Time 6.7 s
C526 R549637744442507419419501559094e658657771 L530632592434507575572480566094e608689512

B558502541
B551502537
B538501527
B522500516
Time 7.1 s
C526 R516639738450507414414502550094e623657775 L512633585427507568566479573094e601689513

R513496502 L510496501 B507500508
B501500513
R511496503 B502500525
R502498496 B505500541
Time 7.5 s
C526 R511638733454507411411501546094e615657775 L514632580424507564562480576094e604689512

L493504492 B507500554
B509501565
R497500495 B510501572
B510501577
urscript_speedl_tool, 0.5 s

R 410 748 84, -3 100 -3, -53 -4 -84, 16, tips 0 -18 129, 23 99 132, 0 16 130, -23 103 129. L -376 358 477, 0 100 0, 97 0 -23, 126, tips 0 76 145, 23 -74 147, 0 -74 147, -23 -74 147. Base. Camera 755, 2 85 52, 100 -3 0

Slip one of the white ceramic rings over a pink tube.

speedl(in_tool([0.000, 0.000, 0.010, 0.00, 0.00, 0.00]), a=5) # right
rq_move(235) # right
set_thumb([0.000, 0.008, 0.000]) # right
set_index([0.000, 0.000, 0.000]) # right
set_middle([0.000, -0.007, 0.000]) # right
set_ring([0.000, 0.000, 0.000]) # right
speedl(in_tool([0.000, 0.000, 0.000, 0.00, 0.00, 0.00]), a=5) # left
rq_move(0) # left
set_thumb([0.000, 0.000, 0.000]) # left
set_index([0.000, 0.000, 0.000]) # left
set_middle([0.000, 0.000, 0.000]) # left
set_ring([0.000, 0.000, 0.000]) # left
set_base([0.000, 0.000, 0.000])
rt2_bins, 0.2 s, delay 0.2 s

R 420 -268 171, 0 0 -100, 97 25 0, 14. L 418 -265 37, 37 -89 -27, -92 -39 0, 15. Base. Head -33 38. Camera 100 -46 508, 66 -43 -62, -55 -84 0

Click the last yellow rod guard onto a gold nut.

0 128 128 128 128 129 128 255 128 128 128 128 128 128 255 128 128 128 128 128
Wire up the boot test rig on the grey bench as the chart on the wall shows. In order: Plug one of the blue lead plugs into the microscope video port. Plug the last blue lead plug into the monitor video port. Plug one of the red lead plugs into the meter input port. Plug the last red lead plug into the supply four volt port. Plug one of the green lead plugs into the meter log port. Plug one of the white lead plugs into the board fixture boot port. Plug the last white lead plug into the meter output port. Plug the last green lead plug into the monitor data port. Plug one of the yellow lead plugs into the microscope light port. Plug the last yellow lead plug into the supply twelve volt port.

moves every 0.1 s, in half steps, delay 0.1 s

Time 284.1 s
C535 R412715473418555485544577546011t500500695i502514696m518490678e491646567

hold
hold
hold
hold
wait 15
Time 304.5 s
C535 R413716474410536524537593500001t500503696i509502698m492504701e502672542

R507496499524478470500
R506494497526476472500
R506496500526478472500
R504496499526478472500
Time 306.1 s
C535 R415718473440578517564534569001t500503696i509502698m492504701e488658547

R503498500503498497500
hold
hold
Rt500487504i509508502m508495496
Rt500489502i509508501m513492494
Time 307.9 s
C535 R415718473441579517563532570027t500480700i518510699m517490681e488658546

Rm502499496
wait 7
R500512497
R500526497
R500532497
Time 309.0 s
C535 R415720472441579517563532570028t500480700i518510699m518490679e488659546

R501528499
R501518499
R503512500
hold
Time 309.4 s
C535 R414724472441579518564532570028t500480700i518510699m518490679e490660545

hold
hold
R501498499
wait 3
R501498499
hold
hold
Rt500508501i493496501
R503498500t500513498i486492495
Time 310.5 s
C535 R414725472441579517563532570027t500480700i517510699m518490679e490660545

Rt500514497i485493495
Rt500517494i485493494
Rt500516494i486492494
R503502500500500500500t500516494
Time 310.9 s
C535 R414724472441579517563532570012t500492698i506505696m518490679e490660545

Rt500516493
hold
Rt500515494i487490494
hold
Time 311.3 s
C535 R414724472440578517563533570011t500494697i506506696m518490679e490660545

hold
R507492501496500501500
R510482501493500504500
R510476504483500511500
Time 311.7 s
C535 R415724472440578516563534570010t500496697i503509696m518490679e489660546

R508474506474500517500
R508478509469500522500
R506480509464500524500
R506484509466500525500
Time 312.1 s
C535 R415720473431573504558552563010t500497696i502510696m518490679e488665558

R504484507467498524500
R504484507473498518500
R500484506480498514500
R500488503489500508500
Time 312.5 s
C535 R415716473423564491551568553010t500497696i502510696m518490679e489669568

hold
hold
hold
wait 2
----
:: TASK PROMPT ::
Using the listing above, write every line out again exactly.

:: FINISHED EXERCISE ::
Time 6.7 s
C526 R549637744442507419419501559094e658657771 L530632592434507575572480566094e608689512

B558502541
B551502537
B538501527
B522500516
Time 7.1 s
C526 R516639738450507414414502550094e623657775 L512633585427507568566479573094e601689513

R513496502 L510496501 B507500508
B501500513
R511496503 B502500525
R502498496 B505500541
Time 7.5 s
C526 R511638733454507411411501546094e615657775 L514632580424507564562480576094e604689512

L493504492 B507500554
B509501565
R497500495 B510501572
B510501577
urscript_speedl_tool, 0.5 s

R 410 748 84, -3 100 -3, -53 -4 -84, 16, tips 0 -18 129, 23 99 132, 0 16 130, -23 103 129. L -376 358 477, 0 100 0, 97 0 -23, 126, tips 0 76 145, 23 -74 147, 0 -74 147, -23 -74 147. Base. Camera 755, 2 85 52, 100 -3 0

Slip one of the white ceramic rings over a pink tube.

speedl(in_tool([0.000, 0.000, 0.010, 0.00, 0.00, 0.00]), a=5) # right
rq_move(235) # right
set_thumb([0.000, 0.008, 0.000]) # right
set_index([0.000, 0.000, 0.000]) # right
set_middle([0.000, -0.007, 0.000]) # right
set_ring([0.000, 0.000, 0.000]) # right
speedl(in_tool([0.000, 0.000, 0.000, 0.00, 0.00, 0.00]), a=5) # left
rq_move(0) # left
set_thumb([0.000, 0.000, 0.000]) # left
set_index([0.000, 0.000, 0.000]) # left
set_middle([0.000, 0.000, 0.000]) # left
set_ring([0.000, 0.000, 0.000]) # left
set_base([0.000, 0.000, 0.000])
rt2_bins, 0.2 s, delay 0.2 s

R 420 -268 171, 0 0 -100, 97 25 0, 14. L 418 -265 37, 37 -89 -27, -92 -39 0, 15. Base. Head -33 38. Camera 100 -46 508, 66 -43 -62, -55 -84 0

Click the last yellow rod guard onto a gold nut.

0 128 128 128 128 129 128 255 128 128 128 128 128 128 255 128 128 128 128 128
Wire up the boot test rig on the grey bench as the chart on the wall shows. In order: Plug one of the blue lead plugs into the microscope video port. Plug the last blue lead plug into the monitor video port. Plug one of the red lead plugs into the meter input port. Plug the last red lead plug into the supply four volt port. Plug one of the green lead plugs into the meter log port. Plug one of the white lead plugs into the board fixture boot port. Plug the last white lead plug into the meter output port. Plug the last green lead plug into the monitor data port. Plug one of the yellow lead plugs into the microscope light port. Plug the last yellow lead plug into the supply twelve volt port.

moves every 0.1 s, in half steps, delay 0.1 s

Time 284.1 s
C535 R412715473418555485544577546011t500500695i502514696m518490678e491646567

hold
hold
hold
hold
wait 15
Time 304.5 s
C535 R413716474410536524537593500001t500503696i509502698m492504701e502672542

R507496499524478470500
R506494497526476472500
R506496500526478472500
R504496499526478472500
Time 306.1 s
C535 R415718473440578517564534569001t500503696i509502698m492504701e488658547

R503498500503498497500
hold
hold
Rt500487504i509508502m508495496
Rt500489502i509508501m513492494
Time 307.9 s
C535 R415718473441579517563532570027t500480700i518510699m517490681e488658546

Rm502499496
wait 7
R500512497
R500526497
R500532497
Time 309.0 s
C535 R415720472441579517563532570028t500480700i518510699m518490679e488659546

R501528499
R501518499
R503512500
hold
Time 309.4 s
C535 R414724472441579518564532570028t500480700i518510699m518490679e490660545

hold
hold
R501498499
wait 3
R501498499
hold
hold
Rt500508501i493496501
R503498500t500513498i486492495
Time 310.5 s
C535 R414725472441579517563532570027t500480700i517510699m518490679e490660545

Rt500514497i485493495
Rt500517494i485493494
Rt500516494i486492494
R503502500500500500500t500516494
Time 310.9 s
C535 R414724472441579517563532570012t500492698i506505696m518490679e490660545

Rt500516493
hold
Rt500515494i487490494
hold
Time 311.3 s
C535 R414724472440578517563533570011t500494697i506506696m518490679e490660545

hold
R507492501496500501500
R510482501493500504500
R510476504483500511500
Time 311.7 s
C535 R415724472440578516563534570010t500496697i503509696m518490679e489660546

R508474506474500517500
R508478509469500522500
R506480509464500524500
R506484509466500525500
Time 312.1 s
C535 R415720473431573504558552563010t500497696i502510696m518490679e488665558

R504484507467498524500
R504484507473498518500
R500484506480498514500
R500488503489500508500
Time 312.5 s
C535 R415716473423564491551568553010t500497696i502510696m518490679e489669568

hold
hold
hold
wait 2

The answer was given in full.